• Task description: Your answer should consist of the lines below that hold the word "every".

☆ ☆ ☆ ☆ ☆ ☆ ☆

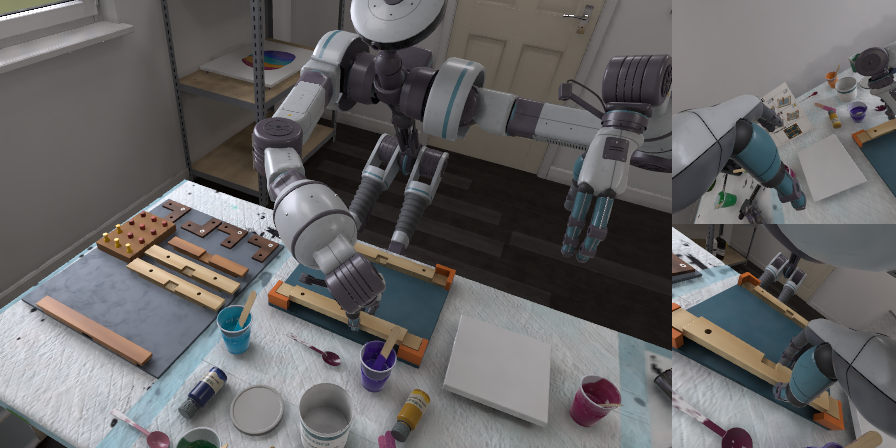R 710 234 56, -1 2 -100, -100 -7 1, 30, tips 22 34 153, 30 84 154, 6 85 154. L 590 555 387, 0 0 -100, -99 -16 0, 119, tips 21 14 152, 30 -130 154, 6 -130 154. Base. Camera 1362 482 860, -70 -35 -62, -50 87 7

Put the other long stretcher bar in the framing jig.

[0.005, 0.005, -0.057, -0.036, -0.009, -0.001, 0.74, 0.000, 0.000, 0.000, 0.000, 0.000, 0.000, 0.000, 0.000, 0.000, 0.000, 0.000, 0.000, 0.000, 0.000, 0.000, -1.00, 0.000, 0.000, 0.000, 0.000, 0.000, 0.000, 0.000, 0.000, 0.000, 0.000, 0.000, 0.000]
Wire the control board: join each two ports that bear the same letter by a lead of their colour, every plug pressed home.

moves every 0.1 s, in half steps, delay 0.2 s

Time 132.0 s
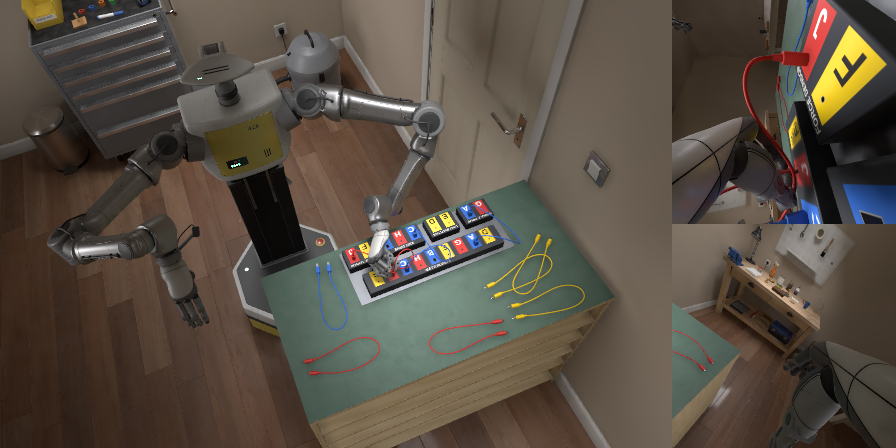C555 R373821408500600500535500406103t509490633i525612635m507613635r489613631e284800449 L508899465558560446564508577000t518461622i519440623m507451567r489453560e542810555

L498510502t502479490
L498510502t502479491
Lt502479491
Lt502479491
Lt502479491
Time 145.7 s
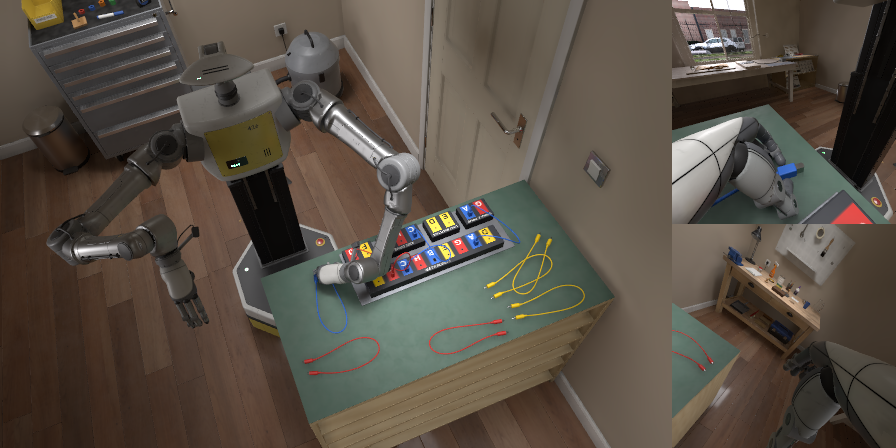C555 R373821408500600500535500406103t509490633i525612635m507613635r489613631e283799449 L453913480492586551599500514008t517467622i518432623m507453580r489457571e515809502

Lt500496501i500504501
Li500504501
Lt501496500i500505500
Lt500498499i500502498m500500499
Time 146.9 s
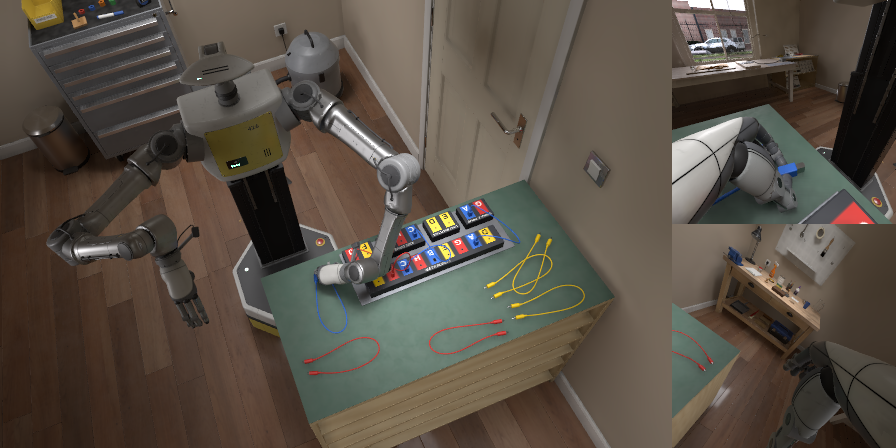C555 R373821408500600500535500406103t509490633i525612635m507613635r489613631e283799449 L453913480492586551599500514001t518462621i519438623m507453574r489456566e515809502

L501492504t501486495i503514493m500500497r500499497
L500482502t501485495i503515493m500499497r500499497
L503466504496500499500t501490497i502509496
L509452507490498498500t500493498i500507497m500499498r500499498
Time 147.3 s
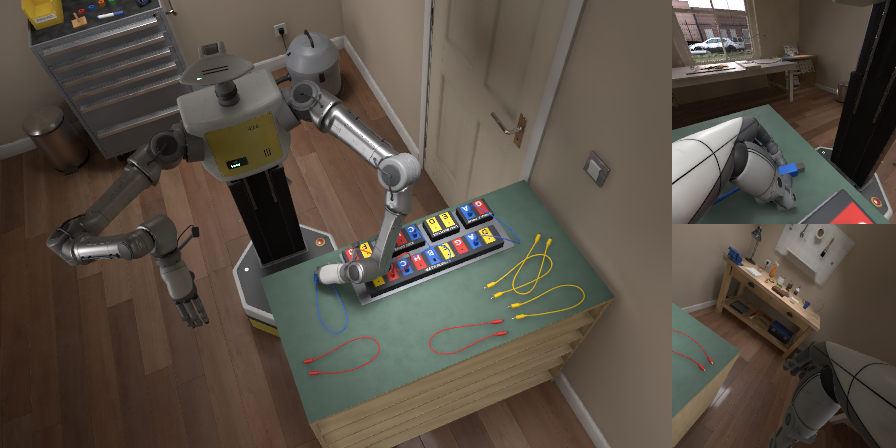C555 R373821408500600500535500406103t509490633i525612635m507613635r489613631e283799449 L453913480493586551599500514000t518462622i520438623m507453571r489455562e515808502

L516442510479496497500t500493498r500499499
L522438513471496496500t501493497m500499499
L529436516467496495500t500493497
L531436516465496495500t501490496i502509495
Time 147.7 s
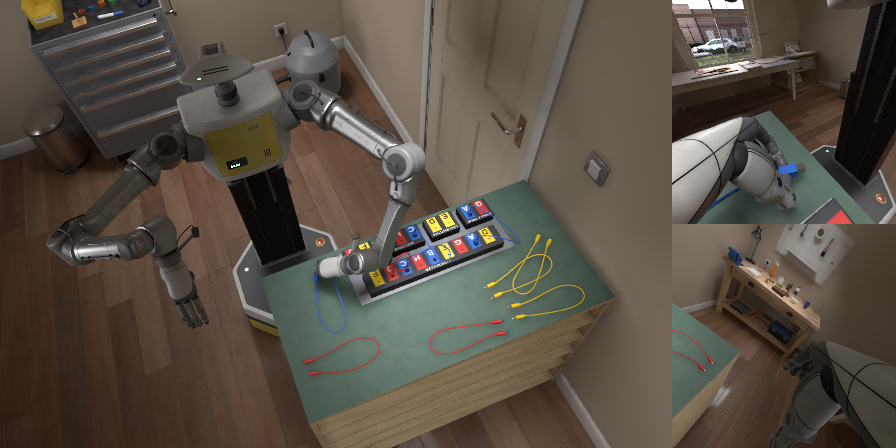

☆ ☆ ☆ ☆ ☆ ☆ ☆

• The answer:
Wire the control board: join each two ports that bear the same letter by a lead of their colour, every plug pressed home.
moves every 0.1 s, in half steps, delay 0.2 s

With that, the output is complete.